We have nearly 100,000 alerts processed and we want to know which ones are good supernova candidates. The classification score rfscore is a good indicator, but to increase our confidence we also want to take into account other factors: alerts without close counterpart in Gaia or PS1 (at least 5 arcseconds), without known counterpart in Simbad (Unknown) and with a non-zero rfscore (zero means not enough measurements to perform the fit). All combined, the 100,000 alerts are reduced to 95 alerts! Among those 95, let's take the top 7 in terms of rfscore:

from pyspark.sql.functions import asc

fields = [
  'objectId', 'rfscore', 'cdsxmatch',
  'candidate.classtar', 'candidate.neargaia',
  'candidate.distpsnr1'
]

df.select(fields).filter(df['rfscore'] > 0.0)\
  .filter(df['cdsxmatch'] == 'Unknown')\
  .filter(df['candidate.neargaia'] > 5)\
  .filter(df['candidate.distpsnr1'] > 5)\
  .orderBy(asc("rfscore"))\
  .show(7)
+------------+-------+---------+--------+---------+---------+
|    objectId|rfscore|cdsxmatch|classtar| neargaia|distpsnr1|
+------------+-------+---------+--------+---------+---------+
|ZTF19acgjohb|  0.276|  Unknown|   0.982|56.919067|21.207327|
|ZTF19acdytef|  0.303|  Unknown|   0.977|5.6352506|5.6259537|
|ZTF18aaznglt|   0.31|  Unknown|   0.973|5.8049145|  5.81257|
|ZTF19abdkgwo|  0.318|  Unknown|   0.981|10.498369|10.511302|
|ZTF18abilnyi|  0.346|  Unknown|   0.802|51.238014|11.833536|
|ZTF19acftude|  0.354|  Unknown|   0.983|12.321621| 6.009926|
|ZTF19acetxvq|  0.359|  Unknown|   0.983|23.463406| 5.048062|
+------------+-------+---------+--------+---------+---------+
only showing top 7 rows

In this run, the rfscore should be read 1 - rfscore (just a convention bug), hence the lower the more probable to be a SN Ia. In the list above:

The others have been classified as orphans SN. Not bad! Note that the model used to train the algorithm is not very powerful due to lack of good input data (hence the score are not so good). We expect to get even better scores once retrained with more realistic alert data.

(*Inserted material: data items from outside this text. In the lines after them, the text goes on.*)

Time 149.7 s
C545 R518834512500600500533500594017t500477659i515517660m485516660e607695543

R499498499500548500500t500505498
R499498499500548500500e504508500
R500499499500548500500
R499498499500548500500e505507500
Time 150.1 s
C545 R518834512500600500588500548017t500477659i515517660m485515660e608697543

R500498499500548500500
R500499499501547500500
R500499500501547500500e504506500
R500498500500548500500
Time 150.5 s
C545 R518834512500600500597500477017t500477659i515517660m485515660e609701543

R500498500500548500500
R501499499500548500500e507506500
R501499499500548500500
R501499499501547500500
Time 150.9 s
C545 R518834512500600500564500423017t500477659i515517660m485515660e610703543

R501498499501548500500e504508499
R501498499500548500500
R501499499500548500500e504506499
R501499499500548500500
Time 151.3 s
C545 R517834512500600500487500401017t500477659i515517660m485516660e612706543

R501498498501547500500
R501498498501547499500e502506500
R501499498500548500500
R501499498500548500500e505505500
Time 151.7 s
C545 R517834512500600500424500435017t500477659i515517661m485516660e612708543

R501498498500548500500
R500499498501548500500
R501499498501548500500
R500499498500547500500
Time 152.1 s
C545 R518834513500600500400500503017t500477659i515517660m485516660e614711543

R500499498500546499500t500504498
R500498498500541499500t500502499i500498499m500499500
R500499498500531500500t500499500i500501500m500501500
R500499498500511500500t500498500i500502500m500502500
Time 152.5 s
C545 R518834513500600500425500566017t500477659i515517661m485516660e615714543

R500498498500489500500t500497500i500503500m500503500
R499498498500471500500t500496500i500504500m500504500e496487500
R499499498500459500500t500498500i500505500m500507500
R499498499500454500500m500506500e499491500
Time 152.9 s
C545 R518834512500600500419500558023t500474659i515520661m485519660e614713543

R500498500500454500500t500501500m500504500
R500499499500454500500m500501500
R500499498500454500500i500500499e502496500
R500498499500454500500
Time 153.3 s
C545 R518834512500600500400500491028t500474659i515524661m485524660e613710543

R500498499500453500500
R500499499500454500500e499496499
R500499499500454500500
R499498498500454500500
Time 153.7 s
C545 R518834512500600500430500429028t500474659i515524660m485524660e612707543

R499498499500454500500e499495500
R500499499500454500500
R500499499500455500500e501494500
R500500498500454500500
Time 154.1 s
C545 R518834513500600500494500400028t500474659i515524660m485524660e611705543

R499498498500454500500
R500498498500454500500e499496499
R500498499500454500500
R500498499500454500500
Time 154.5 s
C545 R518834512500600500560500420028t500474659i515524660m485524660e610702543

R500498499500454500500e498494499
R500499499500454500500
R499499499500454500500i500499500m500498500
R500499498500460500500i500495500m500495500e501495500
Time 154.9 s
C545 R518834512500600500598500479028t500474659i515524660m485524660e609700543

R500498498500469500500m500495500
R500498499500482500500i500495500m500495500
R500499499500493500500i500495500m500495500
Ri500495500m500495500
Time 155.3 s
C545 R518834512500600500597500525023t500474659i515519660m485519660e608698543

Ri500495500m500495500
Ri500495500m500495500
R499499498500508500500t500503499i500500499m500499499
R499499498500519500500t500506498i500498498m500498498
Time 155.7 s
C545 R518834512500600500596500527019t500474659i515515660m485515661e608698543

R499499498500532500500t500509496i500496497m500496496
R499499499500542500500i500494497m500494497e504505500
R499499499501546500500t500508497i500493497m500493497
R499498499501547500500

Example 3: Forecasting the yield of a science filter

Often you want to know the yield of a filter (current or new one), that is the percentage of alerts flagged by a particular filter (in Fink, filters are used to redistribute streams based on user-defined criteria). You can simply do it by comparing the raw database (containing all incoming alerts) and the science database (containing scientifically enriched alerts):

# Load the filter that you want to inspect
from fink_filters.filter_rrlyr.filter import rrlyr

# number of incoming alerts
nin = dfraw.count()

# number of outgoing alerts corresponding to the filter rrlyr
nout = dfsci.withColumn('isRRLyr', rrlyr('cdsxmatch'))\
  .filter("isRRLyr == true")\
  .count()

outVolume = nout / nin
# 3% in this particular night

Note that nout could have been computed much faster in this case by using dfsci.filter('cdsxmatch == RRLyr').count() (since the column already exists in the alert), but in general when you want to test a new filter you have to apply it as shown above.